Here is my Main file code:

#include<iostream>
using namespace std;
#include "Solution.h"

int main(){

  int numDenominations;
  cin >> numDenominations;
  int* denominations = new int[numDenominations];
  for(int i = 0; i < numDenominations; i++){
    cin >> denominations[i];
  }
  int value;
  cin >> value;

  cout << countWaysToMakeChange(denominations, numDenominations, value);

}

Solution

  • There are two problems in the code.

    First, in the function int countWaysToMakeChange(int denominations[], int numDenominations, int value)

    int dp[value+1][numDenominations+1];
    

    is illegal. Array bounds must be compile-time constants. Some compilers allow this sort of things as an extension (and it's legal in C), but it is not valid C++.

    Second, the type of dp is "array of array of int". It is not a "pointer to pointer to int", and the compiler is complaining that it can't make that conversion when the code tries to pass dp as the fourth argument to solve.

    Arrays are confusing. In most contexts, the name of an array decays into a pointer to its first element.

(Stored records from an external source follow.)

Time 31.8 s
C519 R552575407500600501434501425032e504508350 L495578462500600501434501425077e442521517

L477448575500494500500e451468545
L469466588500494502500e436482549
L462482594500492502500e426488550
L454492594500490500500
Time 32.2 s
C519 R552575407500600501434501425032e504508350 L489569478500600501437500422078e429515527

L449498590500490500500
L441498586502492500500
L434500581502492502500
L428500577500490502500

That's why you can write code like this:

    void f(int*);
    void g() {
        int array[20];
        f(array);
    }
    

    Since dp is an array, its name decays into a pointer to its first element. But this is where it's easy to get lost: as I said earlier, the type of dp is "array of array of int"; when its name decays, the resulting type is "pointer to array of int".

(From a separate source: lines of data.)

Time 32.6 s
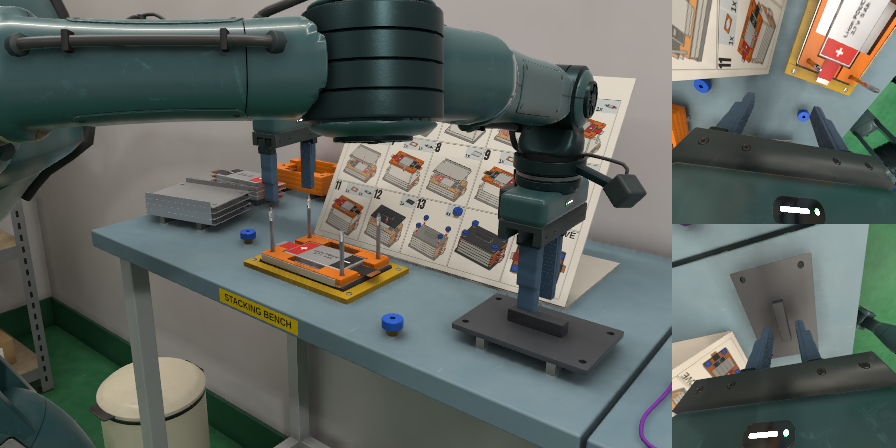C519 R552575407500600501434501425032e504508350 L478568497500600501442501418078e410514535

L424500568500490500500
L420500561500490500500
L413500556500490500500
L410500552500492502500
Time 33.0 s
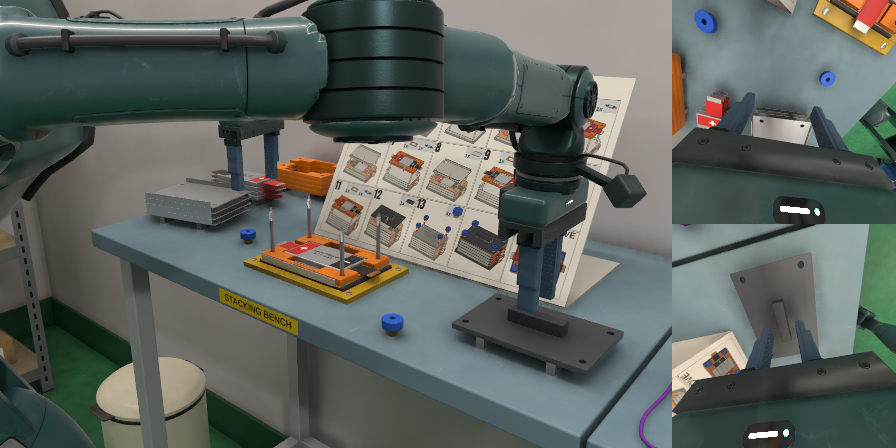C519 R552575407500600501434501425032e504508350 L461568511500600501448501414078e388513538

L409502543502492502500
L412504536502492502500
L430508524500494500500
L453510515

    If you want to pass dp to solve, solve has to take the same type: "pointer to array of int". But since you don't know the size of that array when you write solve you can't write that type in the argument list.

    That's one reason why multi-dimensional arrays are often represented as one-dimensional arrays, with code to convert the two dimensions into one. The offset is x * width + y, or some minor variant on that. When you do that, your two-dimensional array becomes a one-dimensional array, and its name decays into a pointer to its first element, so you can pass it to a function that expects int*.